Although the ACARS service had been disabled on MH370, investigators still found an ingenious way to narrow the search field with it. ACARS relays information back to earth using a satellite link, which hadn't been turned off. It was still telling the satellite, "Hey, I'm here." So scientists used that periodic "handshake" to get a rough picture of MH370's trajectory.

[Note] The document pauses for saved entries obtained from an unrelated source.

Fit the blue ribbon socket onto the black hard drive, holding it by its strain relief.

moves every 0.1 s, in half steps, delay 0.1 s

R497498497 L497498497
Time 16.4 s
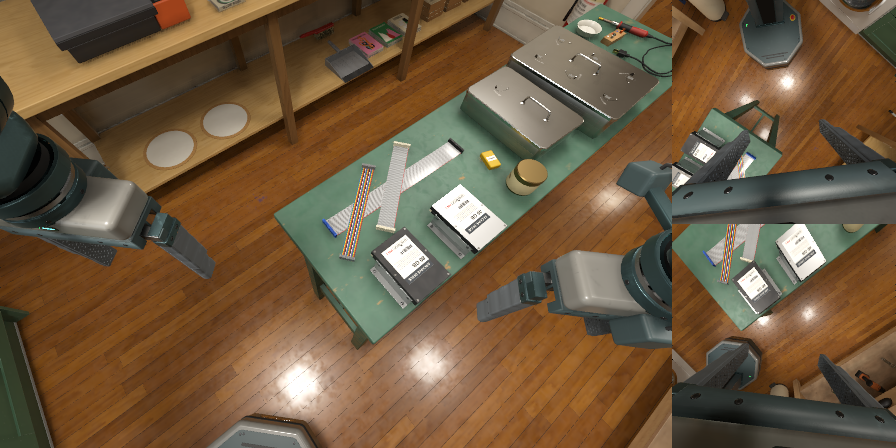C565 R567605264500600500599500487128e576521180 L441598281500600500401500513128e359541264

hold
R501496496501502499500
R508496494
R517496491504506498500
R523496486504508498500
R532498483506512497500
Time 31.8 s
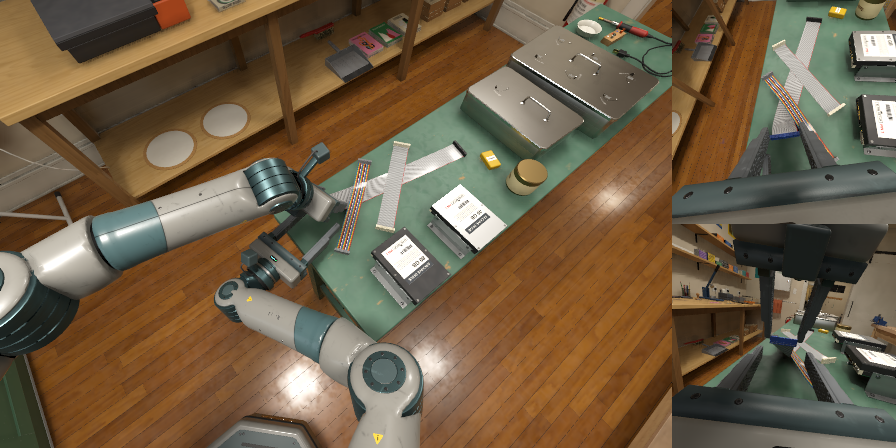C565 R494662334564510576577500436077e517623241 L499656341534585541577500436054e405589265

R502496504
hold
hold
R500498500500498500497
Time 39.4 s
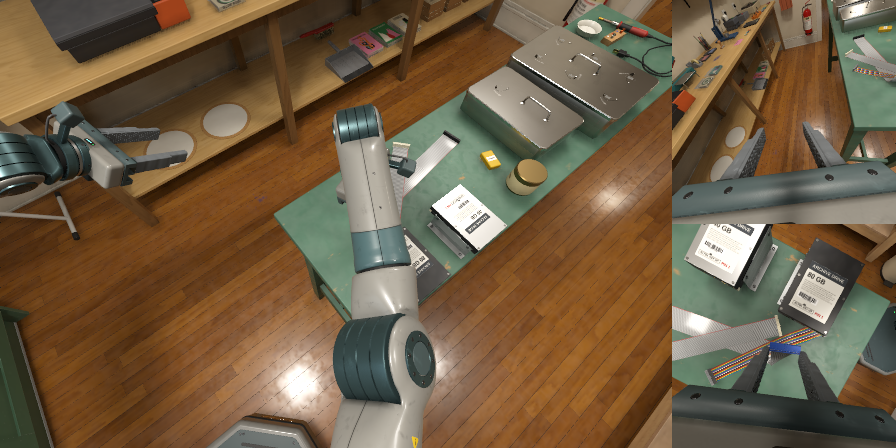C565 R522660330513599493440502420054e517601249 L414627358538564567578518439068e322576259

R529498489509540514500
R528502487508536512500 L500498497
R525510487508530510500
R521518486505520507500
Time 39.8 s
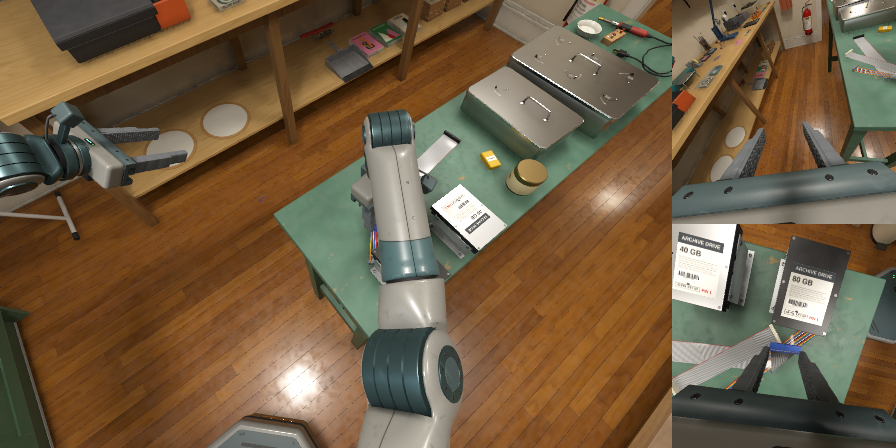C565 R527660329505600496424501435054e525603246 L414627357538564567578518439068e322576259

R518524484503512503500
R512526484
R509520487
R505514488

An airplane's "black box" is often the best means of finding out what really went wrong. These flight recorders have historically been rather easy to find (more on that in a bit), but the MH370 disappearance prompted calls for better ones. There are definite limits to these devices; the ultrasonic ping it sends out can only travel a few miles underwater, and once the battery is dead, you can forget about finding it. Folks have suggested upgrading flight recorders with GPS devices, but as anyone who's used a smartphone indoors knows, obstructions that prevent you from getting a clear line of sight to a satellite can easily frustrate these chips.
Speaking of cellphones…
Experts generally agree that cellphones aren't a reliable way of getting a plane's location, for the same reasons just mentioned. Wireless location tends to work only when you have cell service, meaning you have to be close enough to a tower on the ground to get it. Even then, say network architects, passengers are likely flying too fast to get a good fix. Europe is beginning to open up the skies to mobile data, which means cellphones may soon get service even when they're not close to the ground. But it's unclear what that means for location data — and besides, it's up to individual airlines to decide whether to even offer the service.
Drones and microphones
When all else fails and it's time to find the black box, investigators turn to a decidedly old-school technique: Hunting by hand. Over the years, the tech we use to locate flight recorders has gotten more advanced. We're now using underwater drones and microphones we tow along the sea floor. The Navy's TPL-25 listening device can cover 150 square miles of ocean per day, listening for a flight recorder's ultrasonic ping. In the case of Air Asia QZ8501, this'll be an easier task as the waters there are more shallow (and the search radius smaller) than the patch of ocean where MH 370 is thought to have crashed. But when it comes down to it, we're still relying on our most basic senses — sight and sound — to recover a memory device the size of a breadbox.